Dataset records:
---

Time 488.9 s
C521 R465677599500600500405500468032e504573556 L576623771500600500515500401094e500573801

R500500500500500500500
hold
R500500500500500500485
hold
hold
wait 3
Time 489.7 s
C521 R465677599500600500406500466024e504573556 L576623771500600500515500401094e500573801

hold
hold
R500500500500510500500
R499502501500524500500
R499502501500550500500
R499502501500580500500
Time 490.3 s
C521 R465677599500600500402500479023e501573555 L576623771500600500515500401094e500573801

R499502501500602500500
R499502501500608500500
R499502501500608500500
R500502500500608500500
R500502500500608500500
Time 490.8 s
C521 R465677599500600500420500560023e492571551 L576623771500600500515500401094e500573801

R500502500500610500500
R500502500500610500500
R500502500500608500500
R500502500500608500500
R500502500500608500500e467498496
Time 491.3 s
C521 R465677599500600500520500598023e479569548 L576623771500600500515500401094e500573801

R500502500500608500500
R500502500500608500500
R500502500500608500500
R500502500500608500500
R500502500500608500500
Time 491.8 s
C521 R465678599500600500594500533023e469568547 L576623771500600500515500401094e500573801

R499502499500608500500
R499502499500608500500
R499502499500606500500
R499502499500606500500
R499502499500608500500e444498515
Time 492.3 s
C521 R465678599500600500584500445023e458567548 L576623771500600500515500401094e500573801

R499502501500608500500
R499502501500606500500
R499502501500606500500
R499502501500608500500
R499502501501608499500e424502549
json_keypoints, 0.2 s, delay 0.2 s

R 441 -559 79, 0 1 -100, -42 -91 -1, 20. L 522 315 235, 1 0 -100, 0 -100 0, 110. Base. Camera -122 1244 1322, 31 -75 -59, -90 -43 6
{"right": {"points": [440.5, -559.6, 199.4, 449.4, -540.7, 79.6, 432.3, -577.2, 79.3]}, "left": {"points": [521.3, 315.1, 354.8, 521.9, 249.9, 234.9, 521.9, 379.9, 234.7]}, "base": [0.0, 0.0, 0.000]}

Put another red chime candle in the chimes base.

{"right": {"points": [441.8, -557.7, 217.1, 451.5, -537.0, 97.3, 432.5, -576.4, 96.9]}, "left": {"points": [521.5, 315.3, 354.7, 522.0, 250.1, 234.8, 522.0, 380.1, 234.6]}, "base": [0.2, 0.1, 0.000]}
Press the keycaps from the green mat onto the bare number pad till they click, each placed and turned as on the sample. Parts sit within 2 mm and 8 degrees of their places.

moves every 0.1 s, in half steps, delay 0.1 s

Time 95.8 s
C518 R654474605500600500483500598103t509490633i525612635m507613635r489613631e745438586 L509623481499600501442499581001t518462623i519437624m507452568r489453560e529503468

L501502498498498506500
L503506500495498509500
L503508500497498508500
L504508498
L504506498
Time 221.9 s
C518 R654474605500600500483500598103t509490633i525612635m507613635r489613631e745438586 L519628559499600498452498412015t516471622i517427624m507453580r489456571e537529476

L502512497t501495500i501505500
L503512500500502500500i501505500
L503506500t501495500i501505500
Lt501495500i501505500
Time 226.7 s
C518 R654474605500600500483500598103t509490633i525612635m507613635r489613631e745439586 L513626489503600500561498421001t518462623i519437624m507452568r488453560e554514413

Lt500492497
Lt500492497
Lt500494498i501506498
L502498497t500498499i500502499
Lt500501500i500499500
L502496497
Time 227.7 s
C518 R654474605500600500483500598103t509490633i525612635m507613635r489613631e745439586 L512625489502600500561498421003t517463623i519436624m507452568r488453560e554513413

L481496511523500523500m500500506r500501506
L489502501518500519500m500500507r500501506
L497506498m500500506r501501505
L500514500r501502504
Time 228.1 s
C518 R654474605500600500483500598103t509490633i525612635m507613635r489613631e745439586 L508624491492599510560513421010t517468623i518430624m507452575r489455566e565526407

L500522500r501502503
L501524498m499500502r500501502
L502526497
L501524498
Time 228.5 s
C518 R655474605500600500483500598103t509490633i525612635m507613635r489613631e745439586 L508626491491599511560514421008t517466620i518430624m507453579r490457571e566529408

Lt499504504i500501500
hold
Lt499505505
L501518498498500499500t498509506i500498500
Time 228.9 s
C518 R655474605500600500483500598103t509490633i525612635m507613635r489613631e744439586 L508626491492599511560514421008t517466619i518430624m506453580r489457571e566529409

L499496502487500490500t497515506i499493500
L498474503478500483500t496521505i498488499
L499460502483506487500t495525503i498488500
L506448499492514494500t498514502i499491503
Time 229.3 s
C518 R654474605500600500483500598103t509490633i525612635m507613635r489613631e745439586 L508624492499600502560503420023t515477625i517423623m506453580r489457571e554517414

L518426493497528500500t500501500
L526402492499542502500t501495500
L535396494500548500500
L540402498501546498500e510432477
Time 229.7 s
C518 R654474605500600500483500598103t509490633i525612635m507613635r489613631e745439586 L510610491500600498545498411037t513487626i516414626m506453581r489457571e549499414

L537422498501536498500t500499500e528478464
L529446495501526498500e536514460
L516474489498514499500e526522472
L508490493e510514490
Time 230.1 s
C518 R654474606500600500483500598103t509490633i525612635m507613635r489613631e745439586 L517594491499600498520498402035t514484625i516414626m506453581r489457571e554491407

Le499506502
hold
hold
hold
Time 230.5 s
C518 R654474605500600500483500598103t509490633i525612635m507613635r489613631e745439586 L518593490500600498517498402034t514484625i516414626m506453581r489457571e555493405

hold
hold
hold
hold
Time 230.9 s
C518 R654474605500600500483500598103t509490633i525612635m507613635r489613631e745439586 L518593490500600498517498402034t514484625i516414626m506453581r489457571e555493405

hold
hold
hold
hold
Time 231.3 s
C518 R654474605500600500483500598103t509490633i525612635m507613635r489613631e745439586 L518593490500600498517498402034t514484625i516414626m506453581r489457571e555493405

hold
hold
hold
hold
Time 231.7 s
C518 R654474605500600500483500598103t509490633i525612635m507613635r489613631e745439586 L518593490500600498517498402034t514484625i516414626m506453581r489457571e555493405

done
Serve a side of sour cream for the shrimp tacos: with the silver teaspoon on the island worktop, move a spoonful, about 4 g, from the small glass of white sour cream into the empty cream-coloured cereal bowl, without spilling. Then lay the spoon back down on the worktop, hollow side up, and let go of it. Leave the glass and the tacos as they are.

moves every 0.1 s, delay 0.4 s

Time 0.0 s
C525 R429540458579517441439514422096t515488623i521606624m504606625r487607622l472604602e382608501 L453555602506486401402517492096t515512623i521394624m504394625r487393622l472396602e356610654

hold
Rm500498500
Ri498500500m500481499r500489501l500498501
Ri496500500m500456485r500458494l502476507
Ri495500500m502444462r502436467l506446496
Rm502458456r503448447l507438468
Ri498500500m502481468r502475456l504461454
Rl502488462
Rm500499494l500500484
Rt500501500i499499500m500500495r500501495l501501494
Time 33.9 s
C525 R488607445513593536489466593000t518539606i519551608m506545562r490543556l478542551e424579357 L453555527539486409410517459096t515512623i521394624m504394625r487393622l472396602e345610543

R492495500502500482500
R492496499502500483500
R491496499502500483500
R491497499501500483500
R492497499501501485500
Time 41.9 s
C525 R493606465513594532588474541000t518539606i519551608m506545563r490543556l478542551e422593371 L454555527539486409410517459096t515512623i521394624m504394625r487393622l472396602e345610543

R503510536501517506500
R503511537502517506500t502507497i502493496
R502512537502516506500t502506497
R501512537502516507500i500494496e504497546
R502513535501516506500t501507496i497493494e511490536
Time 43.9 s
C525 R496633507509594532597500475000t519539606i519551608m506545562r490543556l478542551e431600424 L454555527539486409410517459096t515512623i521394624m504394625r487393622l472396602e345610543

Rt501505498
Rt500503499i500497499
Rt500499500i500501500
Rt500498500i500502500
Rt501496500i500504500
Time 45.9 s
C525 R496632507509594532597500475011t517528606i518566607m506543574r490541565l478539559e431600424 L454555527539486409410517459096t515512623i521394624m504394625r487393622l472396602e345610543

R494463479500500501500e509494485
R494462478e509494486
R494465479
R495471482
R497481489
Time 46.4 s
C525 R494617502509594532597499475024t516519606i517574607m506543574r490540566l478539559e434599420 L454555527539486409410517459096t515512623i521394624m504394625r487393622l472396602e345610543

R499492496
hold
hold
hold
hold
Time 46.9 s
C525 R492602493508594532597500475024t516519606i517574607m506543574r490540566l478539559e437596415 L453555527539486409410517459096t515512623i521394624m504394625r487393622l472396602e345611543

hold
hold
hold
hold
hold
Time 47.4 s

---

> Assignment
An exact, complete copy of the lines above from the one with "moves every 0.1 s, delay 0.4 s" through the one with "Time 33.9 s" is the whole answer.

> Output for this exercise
moves every 0.1 s, delay 0.4 s

Time 0.0 s
C525 R429540458579517441439514422096t515488623i521606624m504606625r487607622l472604602e382608501 L453555602506486401402517492096t515512623i521394624m504394625r487393622l472396602e356610654

hold
Rm500498500
Ri498500500m500481499r500489501l500498501
Ri496500500m500456485r500458494l502476507
Ri495500500m502444462r502436467l506446496
Rm502458456r503448447l507438468
Ri498500500m502481468r502475456l504461454
Rl502488462
Rm500499494l500500484
Rt500501500i499499500m500500495r500501495l501501494
Time 33.9 s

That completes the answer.